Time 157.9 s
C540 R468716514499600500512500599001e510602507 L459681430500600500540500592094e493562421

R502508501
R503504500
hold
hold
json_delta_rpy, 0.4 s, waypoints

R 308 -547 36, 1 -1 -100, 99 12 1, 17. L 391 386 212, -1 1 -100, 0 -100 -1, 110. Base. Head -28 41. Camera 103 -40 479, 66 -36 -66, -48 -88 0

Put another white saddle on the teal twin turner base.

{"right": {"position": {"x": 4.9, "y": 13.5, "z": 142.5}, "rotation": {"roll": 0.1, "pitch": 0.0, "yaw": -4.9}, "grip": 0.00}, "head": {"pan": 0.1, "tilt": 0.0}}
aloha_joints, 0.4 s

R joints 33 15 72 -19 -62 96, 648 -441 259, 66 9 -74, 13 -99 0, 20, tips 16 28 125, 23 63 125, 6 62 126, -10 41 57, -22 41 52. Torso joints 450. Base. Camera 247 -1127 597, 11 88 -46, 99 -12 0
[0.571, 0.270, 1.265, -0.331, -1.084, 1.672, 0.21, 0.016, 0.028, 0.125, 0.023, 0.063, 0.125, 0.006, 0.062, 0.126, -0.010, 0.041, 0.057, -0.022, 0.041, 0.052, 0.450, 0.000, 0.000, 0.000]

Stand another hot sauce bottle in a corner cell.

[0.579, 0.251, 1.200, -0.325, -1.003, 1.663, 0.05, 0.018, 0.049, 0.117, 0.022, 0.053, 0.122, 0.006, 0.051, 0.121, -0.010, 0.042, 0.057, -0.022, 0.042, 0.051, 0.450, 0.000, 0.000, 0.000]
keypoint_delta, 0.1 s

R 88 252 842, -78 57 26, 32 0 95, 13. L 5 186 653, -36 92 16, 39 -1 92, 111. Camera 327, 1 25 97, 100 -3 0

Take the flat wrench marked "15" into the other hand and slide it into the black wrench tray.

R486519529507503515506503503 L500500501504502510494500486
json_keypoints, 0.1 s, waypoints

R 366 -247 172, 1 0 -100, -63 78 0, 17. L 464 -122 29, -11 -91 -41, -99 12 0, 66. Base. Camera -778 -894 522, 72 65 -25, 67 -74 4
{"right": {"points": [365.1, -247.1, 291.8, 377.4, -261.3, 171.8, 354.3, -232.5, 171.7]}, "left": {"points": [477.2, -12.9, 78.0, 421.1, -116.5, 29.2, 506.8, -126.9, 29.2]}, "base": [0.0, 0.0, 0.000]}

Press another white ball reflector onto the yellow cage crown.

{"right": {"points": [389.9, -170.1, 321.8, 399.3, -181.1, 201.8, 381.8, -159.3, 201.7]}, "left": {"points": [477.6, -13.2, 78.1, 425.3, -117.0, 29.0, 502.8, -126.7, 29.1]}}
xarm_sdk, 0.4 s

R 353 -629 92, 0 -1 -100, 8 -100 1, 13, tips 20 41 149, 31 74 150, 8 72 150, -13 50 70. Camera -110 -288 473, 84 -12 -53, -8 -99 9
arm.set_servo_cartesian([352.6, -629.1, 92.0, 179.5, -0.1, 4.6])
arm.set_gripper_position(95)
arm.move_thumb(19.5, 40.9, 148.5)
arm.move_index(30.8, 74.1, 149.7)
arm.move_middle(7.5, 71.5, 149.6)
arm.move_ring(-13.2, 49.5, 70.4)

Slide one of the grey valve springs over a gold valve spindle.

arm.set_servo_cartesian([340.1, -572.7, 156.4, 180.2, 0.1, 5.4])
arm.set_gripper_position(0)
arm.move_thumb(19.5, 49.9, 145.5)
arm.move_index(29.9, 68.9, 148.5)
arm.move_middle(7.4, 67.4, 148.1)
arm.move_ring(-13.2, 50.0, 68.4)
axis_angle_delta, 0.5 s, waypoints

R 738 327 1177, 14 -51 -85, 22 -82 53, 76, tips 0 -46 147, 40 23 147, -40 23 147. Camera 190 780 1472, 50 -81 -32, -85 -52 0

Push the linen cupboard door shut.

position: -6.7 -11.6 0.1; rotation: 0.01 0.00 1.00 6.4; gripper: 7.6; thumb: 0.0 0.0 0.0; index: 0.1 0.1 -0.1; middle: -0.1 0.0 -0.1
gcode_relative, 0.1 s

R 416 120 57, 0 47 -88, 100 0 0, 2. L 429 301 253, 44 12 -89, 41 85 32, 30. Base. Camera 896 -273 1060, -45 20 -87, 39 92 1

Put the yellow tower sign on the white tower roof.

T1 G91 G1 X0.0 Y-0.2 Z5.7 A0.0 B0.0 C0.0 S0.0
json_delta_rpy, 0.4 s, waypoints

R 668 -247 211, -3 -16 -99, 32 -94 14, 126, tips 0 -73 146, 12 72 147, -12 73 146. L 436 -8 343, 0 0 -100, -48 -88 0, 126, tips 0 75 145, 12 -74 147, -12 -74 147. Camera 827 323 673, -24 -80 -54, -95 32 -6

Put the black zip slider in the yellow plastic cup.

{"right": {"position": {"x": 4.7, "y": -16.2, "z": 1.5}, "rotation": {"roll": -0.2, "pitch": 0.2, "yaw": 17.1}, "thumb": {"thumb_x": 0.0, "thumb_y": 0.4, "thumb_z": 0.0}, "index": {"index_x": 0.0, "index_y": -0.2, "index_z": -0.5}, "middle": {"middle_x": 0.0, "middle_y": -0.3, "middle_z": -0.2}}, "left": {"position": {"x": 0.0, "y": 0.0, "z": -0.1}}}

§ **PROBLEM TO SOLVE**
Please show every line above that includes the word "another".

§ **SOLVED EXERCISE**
Put another white saddle on the teal twin turner base.
Stand another hot sauce bottle in a corner cell.
Press another white ball reflector onto the yellow cage crown.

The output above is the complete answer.